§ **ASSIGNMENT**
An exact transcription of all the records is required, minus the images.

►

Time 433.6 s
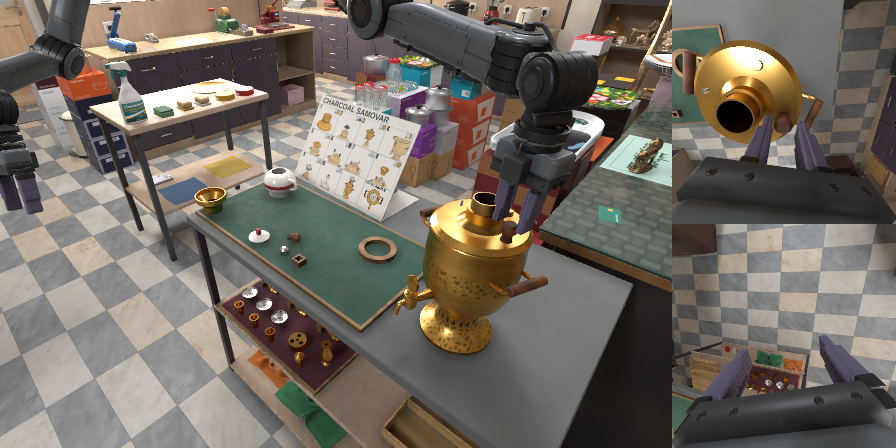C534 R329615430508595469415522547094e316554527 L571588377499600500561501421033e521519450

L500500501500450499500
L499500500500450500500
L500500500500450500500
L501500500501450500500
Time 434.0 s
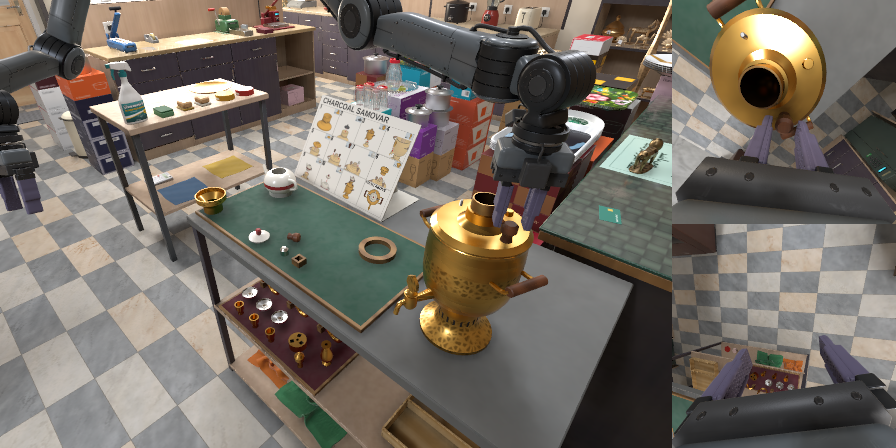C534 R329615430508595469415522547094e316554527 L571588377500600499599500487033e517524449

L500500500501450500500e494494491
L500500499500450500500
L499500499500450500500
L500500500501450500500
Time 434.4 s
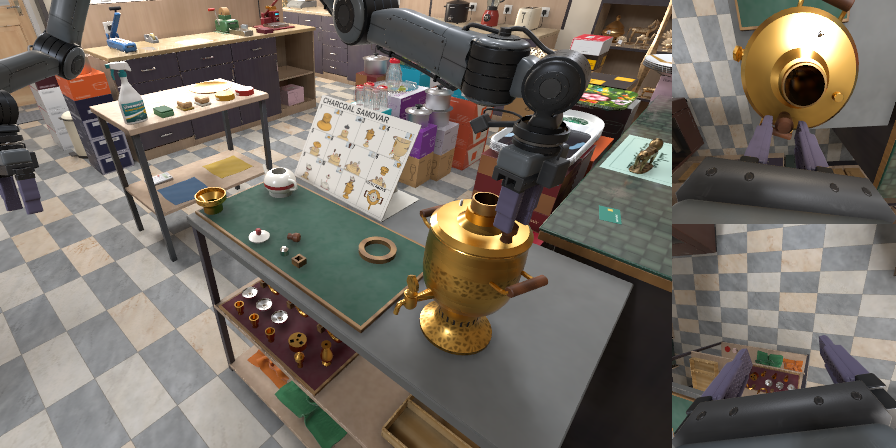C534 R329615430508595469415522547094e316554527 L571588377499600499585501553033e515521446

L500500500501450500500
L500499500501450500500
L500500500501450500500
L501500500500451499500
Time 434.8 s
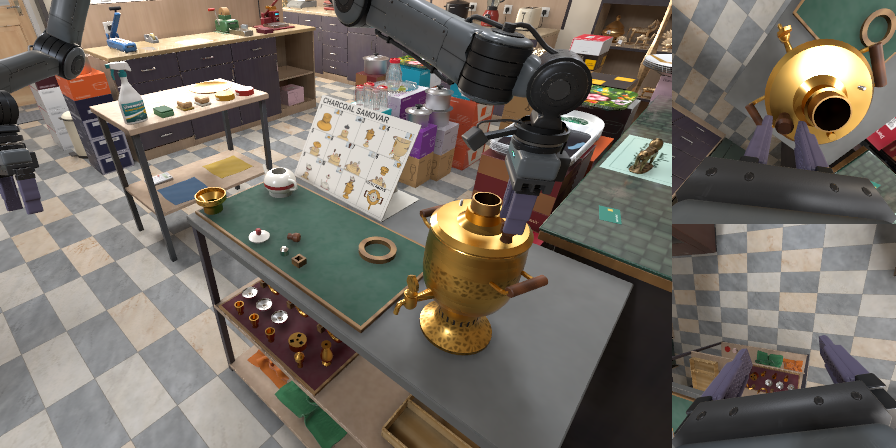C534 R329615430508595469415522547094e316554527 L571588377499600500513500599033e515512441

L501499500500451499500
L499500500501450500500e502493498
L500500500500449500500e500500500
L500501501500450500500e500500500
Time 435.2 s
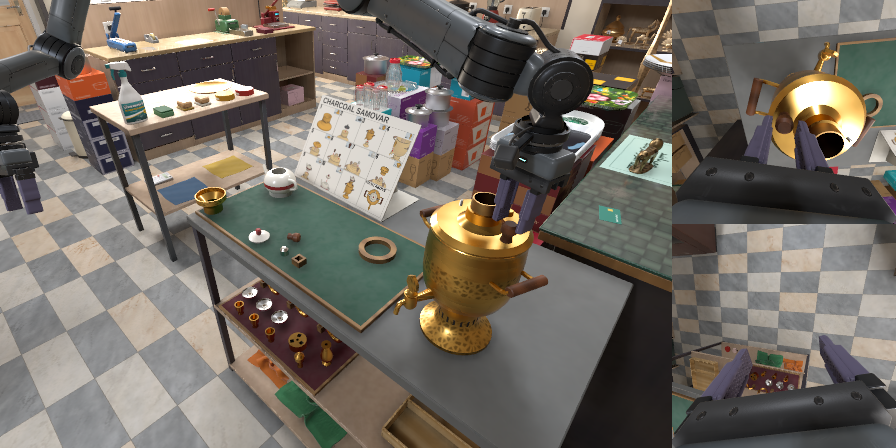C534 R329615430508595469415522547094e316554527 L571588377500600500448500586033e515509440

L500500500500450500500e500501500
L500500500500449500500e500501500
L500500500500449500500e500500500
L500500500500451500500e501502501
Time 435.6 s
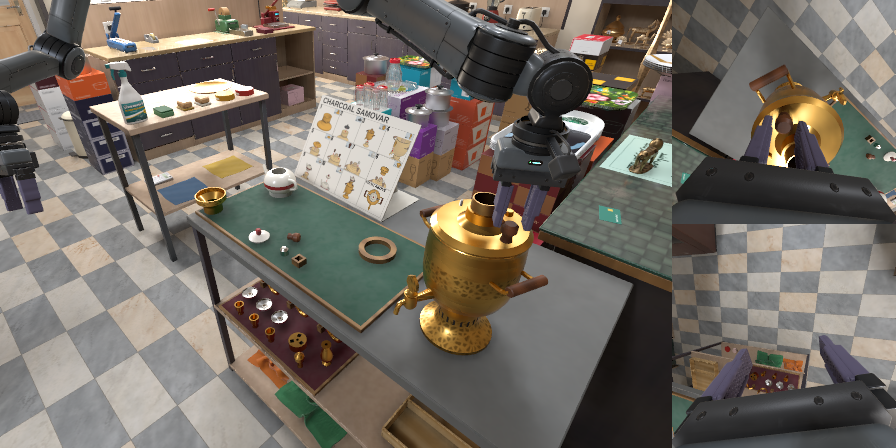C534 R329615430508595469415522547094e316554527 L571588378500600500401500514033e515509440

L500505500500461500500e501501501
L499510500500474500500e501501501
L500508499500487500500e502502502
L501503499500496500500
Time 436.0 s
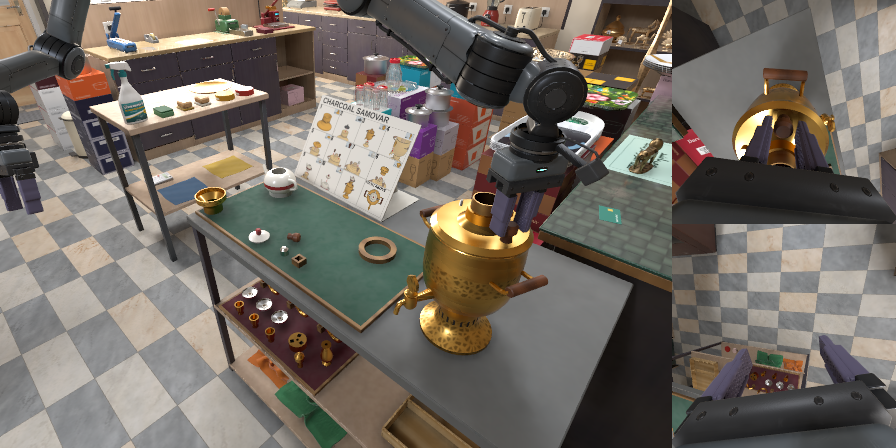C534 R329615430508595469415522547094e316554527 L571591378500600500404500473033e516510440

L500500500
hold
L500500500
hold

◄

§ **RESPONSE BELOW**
Time 433.6 s
C534 R329615430508595469415522547094e316554527 L571588377499600500561501421033e521519450

L500500501500450499500
L499500500500450500500
L500500500500450500500
L501500500501450500500
Time 434.0 s
C534 R329615430508595469415522547094e316554527 L571588377500600499599500487033e517524449

L500500500501450500500e494494491
L500500499500450500500
L499500499500450500500
L500500500501450500500
Time 434.4 s
C534 R329615430508595469415522547094e316554527 L571588377499600499585501553033e515521446

L500500500501450500500
L500499500501450500500
L500500500501450500500
L501500500500451499500
Time 434.8 s
C534 R329615430508595469415522547094e316554527 L571588377499600500513500599033e515512441

L501499500500451499500
L499500500501450500500e502493498
L500500500500449500500e500500500
L500501501500450500500e500500500
Time 435.2 s
C534 R329615430508595469415522547094e316554527 L571588377500600500448500586033e515509440

L500500500500450500500e500501500
L500500500500449500500e500501500
L500500500500449500500e500500500
L500500500500451500500e501502501
Time 435.6 s
C534 R329615430508595469415522547094e316554527 L571588378500600500401500514033e515509440

L500505500500461500500e501501501
L499510500500474500500e501501501
L500508499500487500500e502502502
L501503499500496500500
Time 436.0 s
C534 R329615430508595469415522547094e316554527 L571591378500600500404500473033e516510440

L500500500
hold
L500500500
hold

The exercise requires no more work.